This looks very strange to me, as the Optimizer should know (in my opinion) that none of the histograms has the selected value. The estimated cardinality should be 0.

But was the Optimizer does, in this case, is the following calculation:

Number of Table Rows (65,057,255) / Number of Distinct Values (13) = 5,004,405 (The Number of table rows and distinct values you can see in above SHOW STATISTICS output).

The rule is: We have, on average, 5,004,405 rows per value. As I don’t have the WHERE condition value = ‘ZZZ’ in my histograms, I will use the average value for my estimations. In my example, this leads to an entirely wrong estimate, even with “high confidence”.

But what worries me even more, is that the estimation error is growing together with the table size!

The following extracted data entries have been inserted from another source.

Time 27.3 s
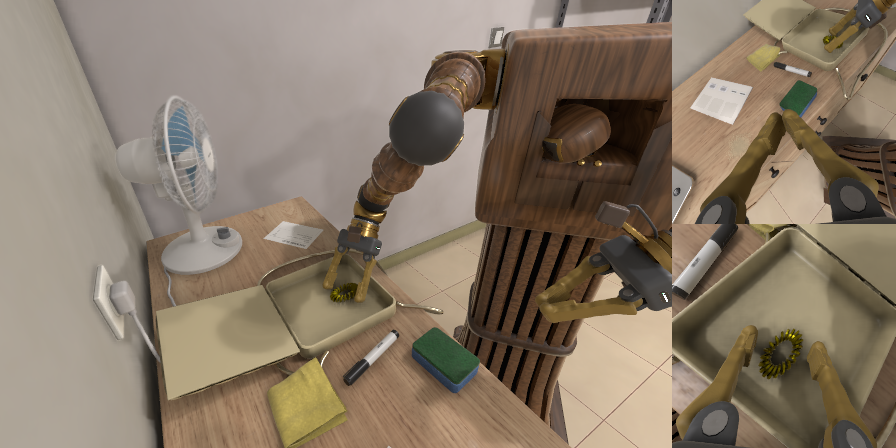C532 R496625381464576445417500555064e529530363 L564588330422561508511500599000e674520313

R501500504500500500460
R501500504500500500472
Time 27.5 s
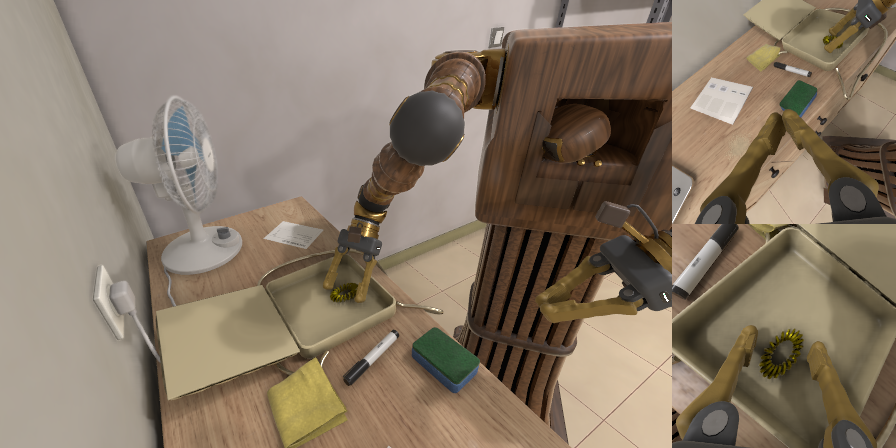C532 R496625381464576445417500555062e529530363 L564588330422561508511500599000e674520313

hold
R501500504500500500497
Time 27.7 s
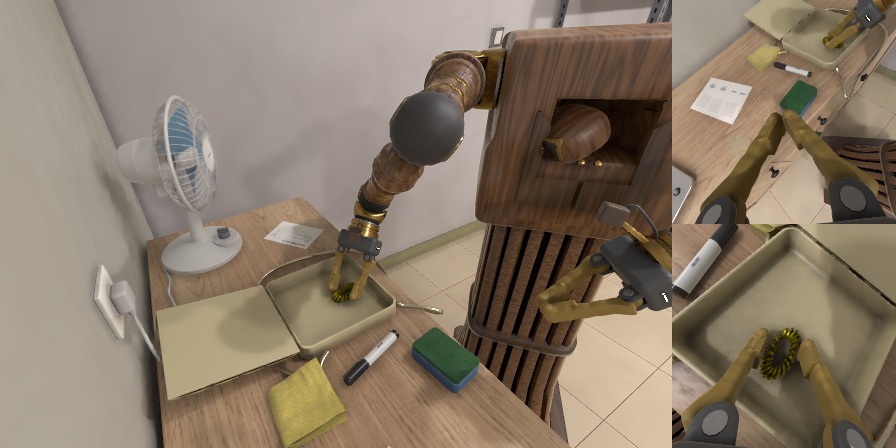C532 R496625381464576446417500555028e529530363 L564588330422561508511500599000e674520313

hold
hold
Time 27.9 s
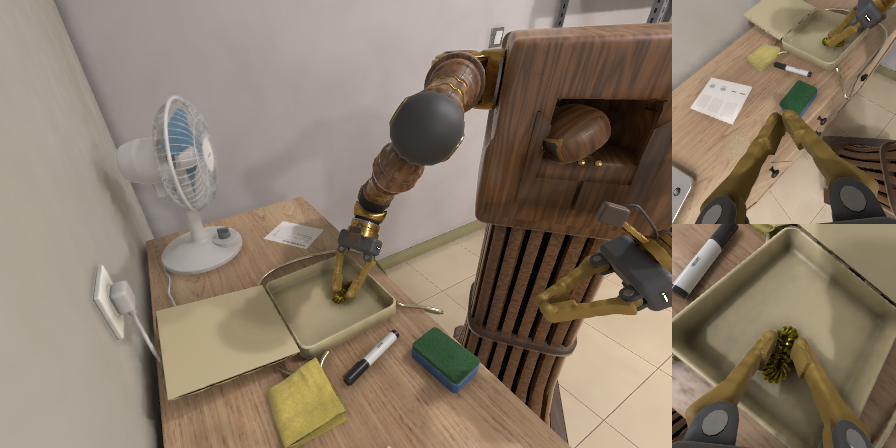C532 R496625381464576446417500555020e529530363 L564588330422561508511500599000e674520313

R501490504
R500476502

Anyway, there is a good message: If you select a column value that is available and a value from the same column that does not exist, the total estimated cardinality is limited to the number of table rows.

At the beginning of this article, I hope this is a bug. If anyone has more detailed insight, please let us know by commenting. Thanks!

While, at first sight, I’d agree with you that this is some kind of a bug, dnoeth interpretation makes sense.

Consider it this way: in an application, you can use an “in memory” cache to return data on some key. What if the user asks for a key that is not present in the cache? A common solution is to go back to the real (slow) data and check, because we’d rather take the (hopefully rare) hit, rather than not return existing data to the user.

In this scenario, statistics could be considered as some sort of “cache”. When the system receives a value in input that is not in the cache, this makes the system doubt the freshness of the data, and go back to heuristics.